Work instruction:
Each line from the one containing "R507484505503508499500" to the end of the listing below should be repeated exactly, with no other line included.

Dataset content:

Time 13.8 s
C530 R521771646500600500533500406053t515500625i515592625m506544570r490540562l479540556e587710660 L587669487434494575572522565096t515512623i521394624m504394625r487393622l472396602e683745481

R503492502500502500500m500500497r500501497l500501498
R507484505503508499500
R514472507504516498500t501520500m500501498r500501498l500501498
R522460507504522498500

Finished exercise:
R507484505503508499500
R514472507504516498500t501520500m500501498r500501498l500501498
R522460507504522498500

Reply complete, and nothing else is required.